L'Initiative des dirigeants africains sur l'allègement de la dette est dirigée par un groupe distingué d'anciens dirigeants africains, dont Hailemariam Desalegn, ancien Premier ministre d'Éthiopie, Olusegun Obasanjo, ancien président du Nigéria, Joyce Banda, ancienne présidente du Malawi, Jakaya Mrisho Kikwete, ancien président de Tanzanie et Dr. Ameenah Gurib-Fakim, ancienne présidente de l'île Maurice.

L'initiative comprend également d'autres dirigeants du continent, dont Macky Sall, ancien président du Sénégal, Nana Addo Dankwa Akufo-Addo, ancien président du Ghana et Yemi Osinbajo, ancien vice-président du Nigéria.

Une action immédiate est essentielle et une avancée doit être réalisée lors de la réunion du G20 cette année. La présidence sud-africaine du G20 offre une occasion vitale de forger une position forte et unifiée sur l'allègement de la dette », a déclaré Yemi Osinbajo, ancien vice-président de la République fédérale du Nigéria.

Les signataires ont appelé à une intensification de la coopération internationale pour résoudre la crise de la dette et ont souligné la nécessité urgente de réformer l'architecture financière mondiale pour mieux soutenir les pays en développement.

« L'Afrique est confrontée à un fardeau de dette insoutenable. Il est crucial que nous nous unissions pour trouver une solution à cette crise. L'avenir de l'Afrique est étroitement lié à l'avenir du monde et nous devons oeuvrer pour résoudre la crise de la dette afin de favoriser un développement économique durable sur tout le continent. « L'engagement de l'Afrique du Sud à donner la priorité à l'allègement de la dette et à collaborer avec les autres pays pour s'attaquer aux causes profondes de la dette à coût élevé est le bienvenu », a déclaré Olusegun Obasanjo, ancien président du Nigéria.

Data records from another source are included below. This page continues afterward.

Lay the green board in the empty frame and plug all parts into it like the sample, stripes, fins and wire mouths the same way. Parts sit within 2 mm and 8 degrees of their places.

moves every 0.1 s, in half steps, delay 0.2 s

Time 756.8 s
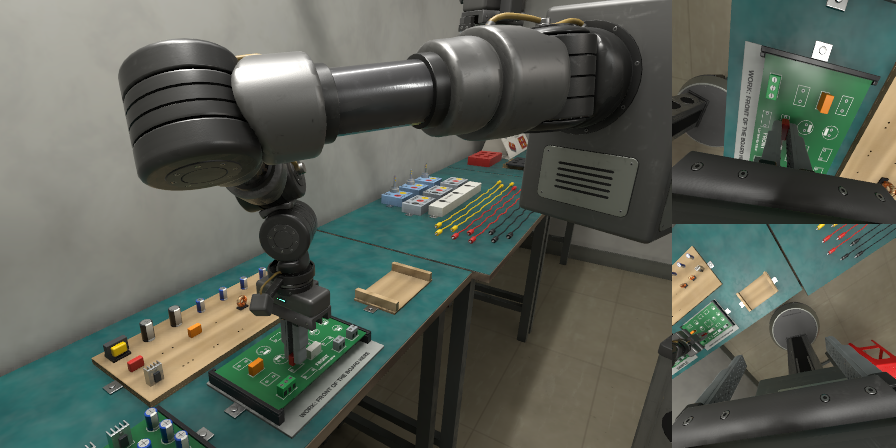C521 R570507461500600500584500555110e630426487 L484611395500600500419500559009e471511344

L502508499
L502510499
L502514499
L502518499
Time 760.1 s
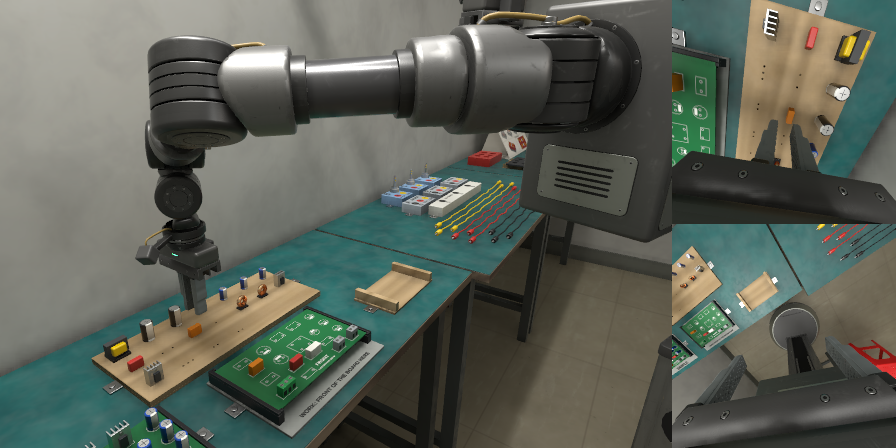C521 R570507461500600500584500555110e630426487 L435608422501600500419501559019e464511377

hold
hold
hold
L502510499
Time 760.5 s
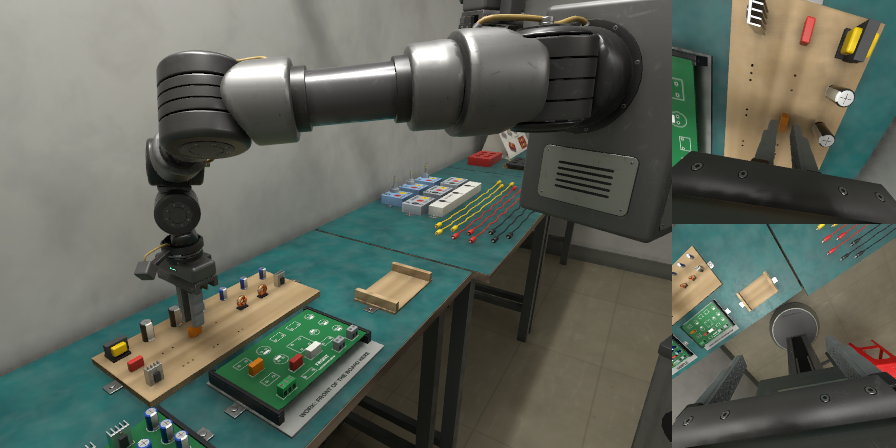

En 2023, les pays à revenu faible et intermédiaire ont collectivement dépensé 1 400 milliards de dollars pour le service de la dette extérieure, les paiements d'intérêts atteignant le montant stupéfiant de 406 milliards de dollars. L'Afrique, en particulier, est confrontée à des taux d'emprunt disproportionnellement élevés, ce qui rend plus difficile l'investissement dans la croissance et le développement du continent.

Alors que le sommet du G20 de 2025 approche, la Déclaration du Cap offre une occasion opportune d'attirer l'attention sur la crise de la dette africaine et sur les défis plus vastes auxquels sont confrontés les pays en développement, notamment la santé, l'éducation, l'insécurité alimentaire et énergétique et l'environnement.